During the ICO frenzy, Phil and a team deployed a bot that generated approximately $1 million in annual revenue. After sharing their method in the aforementioned blog post, several similar bots emerged, creating a competitive landscape where bots would bid for gas to gain transaction priority. This prompted Phil to deploy global nodes to capture real-time transaction data. This research culminated in his famous article “Flash Boys 2.0”.

This is an interesting related story shared by Phil when he was a guest on the Chopping Block. After UniSwap’s founder Hayden Adams shared his design on ethresear.ch (UniSwap being the most popular decentralized exchange at present), Phil immediately expressed his concerns to Vitalik Buterin and Hayden. Phil believed that UniSwap’s design would lead to a significant amount of MEV, making it a prime target for exploitation and exposing users to the risks of transaction reordering and sandwich attacks. Vitalik responded by saying that these could be seen as additional cost mechanisms using blockchain. Phil was very angry at this response, as he believed that powerful financial entities like Goldman Sachs would squeeze individual retail investors just like the current financial system. However, over time, Phil gradually understood Vitalik’s perspective.

Recognizing the importance and challenges of the MEV field, Phil and his partners co-founded Flashbots, focusing on research and solutions in the MEV field. Flashbots realized that MEV would continue to exist, and their mission is to ensure that the existence of MEV does not create a system where being a bad actor or creating negative externalities is more advantageous to individuals than being a good actor. Such examples exist in TradFi, where the most profitable strategies often exploit system advantages. At the same time, Flashbots believes there may be a way for users to harness the power of MEV and subsidize those who protect network security, while also subsidizing transactions on the network, allowing people to obtain better prices and provide them with the execution they desire in these systems. If designed properly, MEV could become a driving force for cryptocurrencies to surpass traditional systems.

(3) Utilizing MEV: Auction and Proposer-Builder Separation

Flashbots recognizes that miners’ monopoly over transaction ordering is a valuable resource. The first step in their democratization of MEV was the creation of an auction system for transaction ordering rights. This led to the birth of MEV GETH, which introduced the concept of proposer-builder separation (PBS) for the first time. Barnabé Monnot of the Ethereum Foundation describes PBS as “a design concept where protocol participants may use third-party services in the process of achieving consensus.” Prior to this, miners had complete control: they decided the order of transactions, performed hash calculations, and then added blocks. But MEV GETH changed everything. It introduced external participants called searchers, who paid to have their transaction bundles included in miner blocks.

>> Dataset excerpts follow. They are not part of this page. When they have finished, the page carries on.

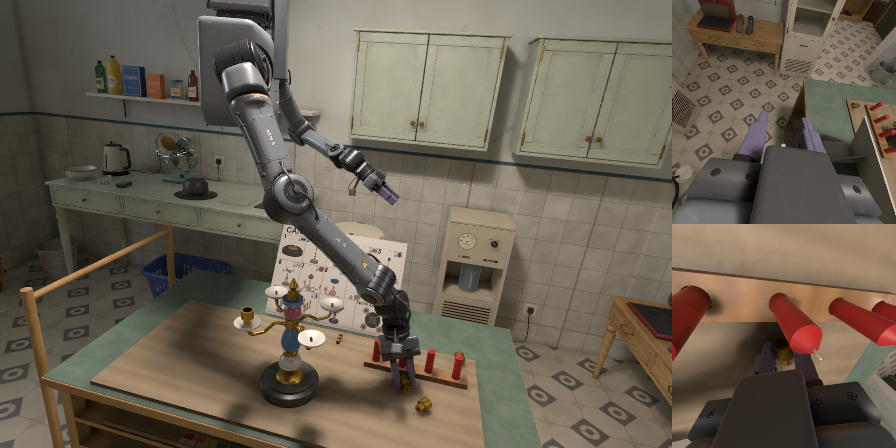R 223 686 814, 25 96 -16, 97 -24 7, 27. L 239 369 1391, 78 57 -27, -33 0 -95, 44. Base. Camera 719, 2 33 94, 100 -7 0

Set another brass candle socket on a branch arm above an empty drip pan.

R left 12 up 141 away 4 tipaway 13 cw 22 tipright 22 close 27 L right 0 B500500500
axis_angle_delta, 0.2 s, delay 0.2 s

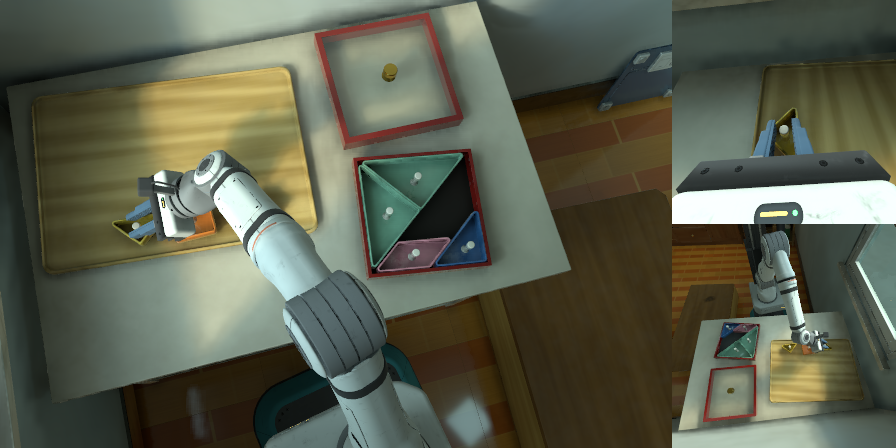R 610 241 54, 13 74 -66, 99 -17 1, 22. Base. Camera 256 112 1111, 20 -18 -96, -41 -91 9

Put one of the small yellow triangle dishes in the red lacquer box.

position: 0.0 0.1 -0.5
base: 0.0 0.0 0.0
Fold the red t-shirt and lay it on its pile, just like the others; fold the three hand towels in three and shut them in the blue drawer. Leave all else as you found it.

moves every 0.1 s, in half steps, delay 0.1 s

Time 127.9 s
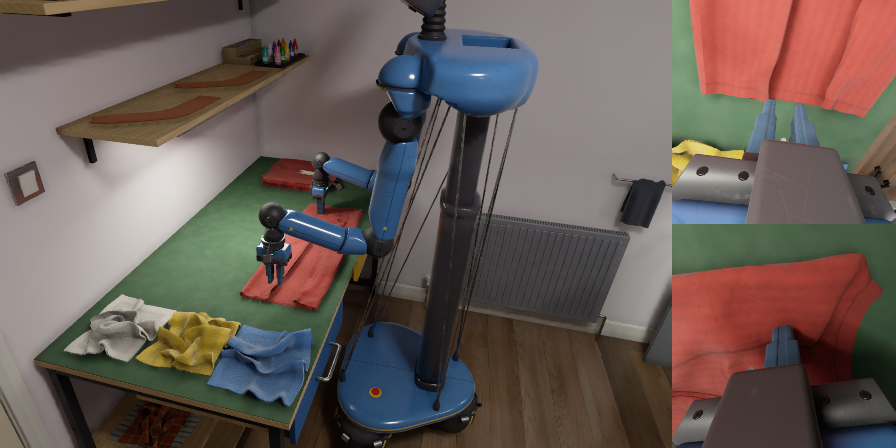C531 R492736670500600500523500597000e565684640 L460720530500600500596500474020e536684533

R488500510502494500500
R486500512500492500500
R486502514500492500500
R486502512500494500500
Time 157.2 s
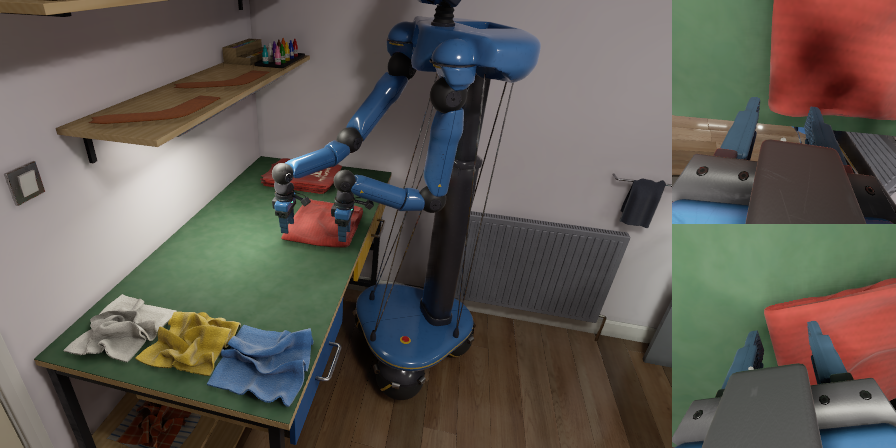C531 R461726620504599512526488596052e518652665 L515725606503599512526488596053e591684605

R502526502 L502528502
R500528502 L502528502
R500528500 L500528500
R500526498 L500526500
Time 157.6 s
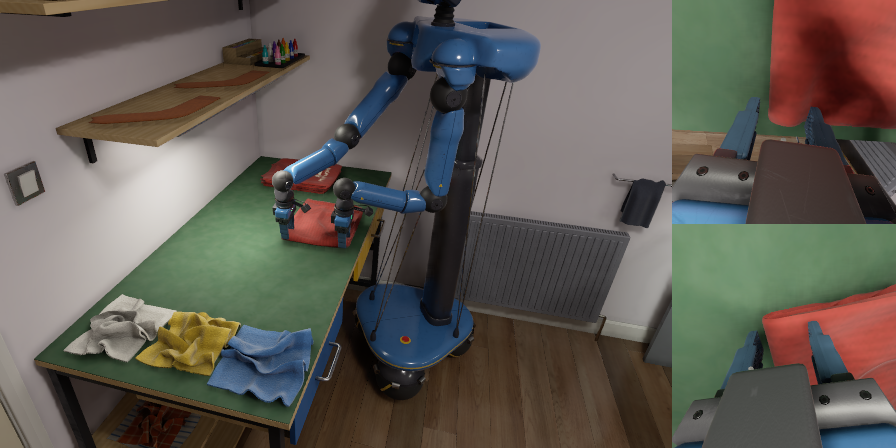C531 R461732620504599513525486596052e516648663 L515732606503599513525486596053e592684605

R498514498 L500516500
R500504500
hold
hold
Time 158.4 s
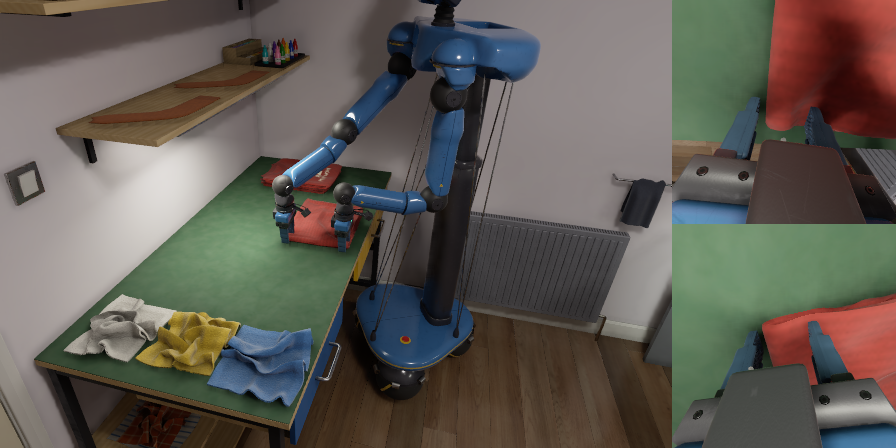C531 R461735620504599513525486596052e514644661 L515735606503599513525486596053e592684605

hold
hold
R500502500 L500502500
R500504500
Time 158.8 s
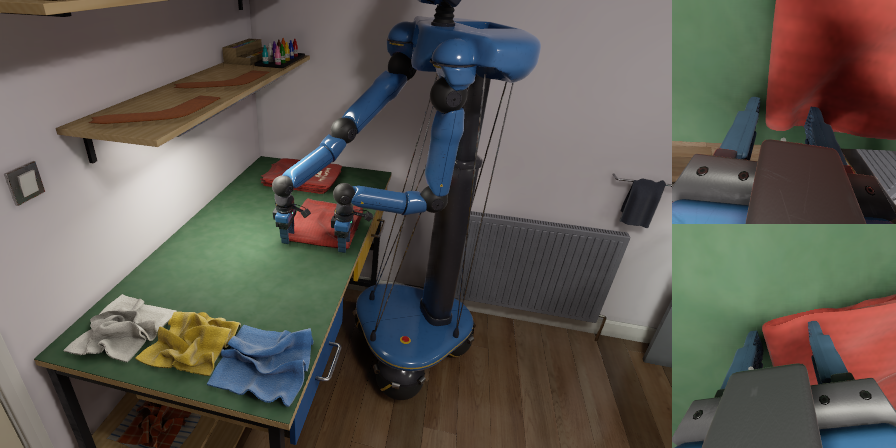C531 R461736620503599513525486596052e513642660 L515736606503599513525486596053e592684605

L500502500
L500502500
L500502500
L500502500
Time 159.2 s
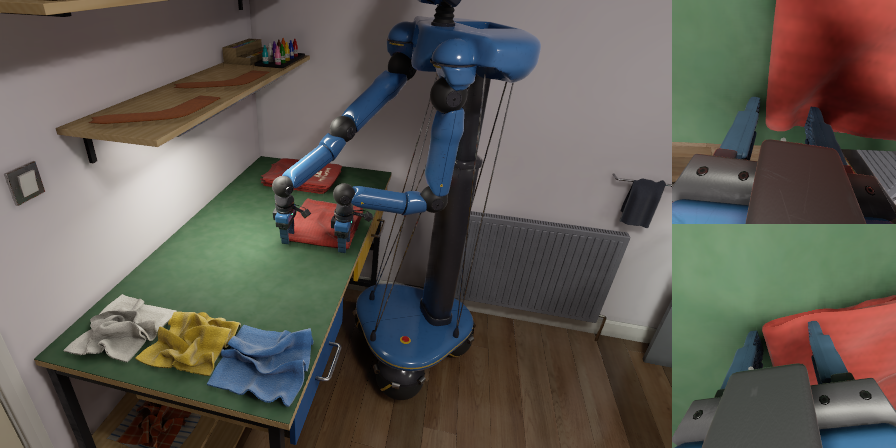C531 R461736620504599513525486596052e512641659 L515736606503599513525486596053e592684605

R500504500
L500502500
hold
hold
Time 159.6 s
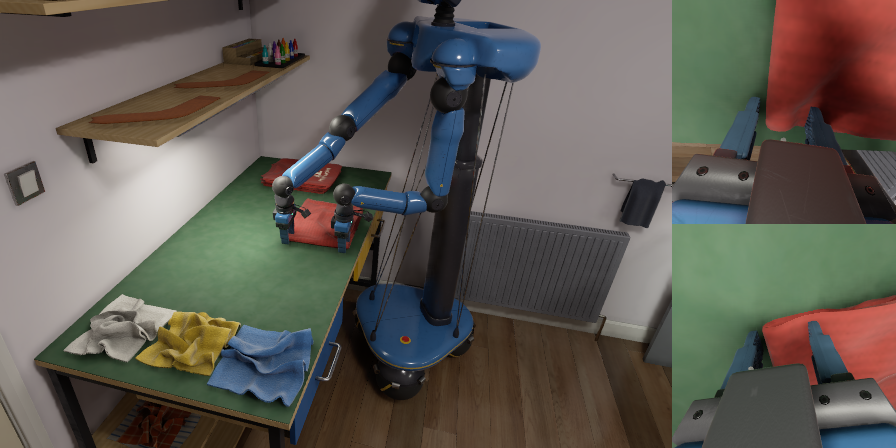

With MEV GETH, miners had a new endpoint. They could receive MEV-optimized transaction bundles from searchers. Each bundle also included a transaction that paid the miner, incentivizing them to choose that bundle. Naturally, miners chose the bundle that offered them the highest fee. As searchers competed for MEV opportunities in the public memory pool, their bids naturally increased due to this competition. This competition ensured that miners obtained the largest share of MEV profits.

Let’s explain this issue in detail with an example: Suppose Alice is a searcher and discovers an arbitrage opportunity between two decentralized exchanges. She can profit 0.07 ETH by buying token X on UniSwap and immediately selling it at a higher price on SushiSwap. Therefore, she creates a transaction bundle optimized for the 0.07 ETH MEV opportunity and is willing to pay the miner 0.05 ETH to prioritize her transaction in the next block. Another searcher, Bob, also discovers the same opportunity. He creates a similar transaction bundle but pays the miner 0.06 ETH to obtain the same privilege. Alice and Bob both send their MEV-optimized transaction bundles to the miner. On the other end, the miner receives these bundles and then decides which one to include in the next block. The miner naturally chooses Bob’s bundle because it has a higher fee, allowing the miner to obtain the maximum benefit. This is a win-win situation. The miner captures most of the MEV opportunity, earning 0.06 ETH from the 0.07 ETH opportunity. At the same time, the searchers gain a net profit of 0.01 ETH, which they wouldn’t have been able to obtain otherwise. The essence of the MEV GETH mechanism is bidding. Alice and Bob compete with each other, providing incentives to the miner, ensuring that the miner obtains a significant share of MEV profits.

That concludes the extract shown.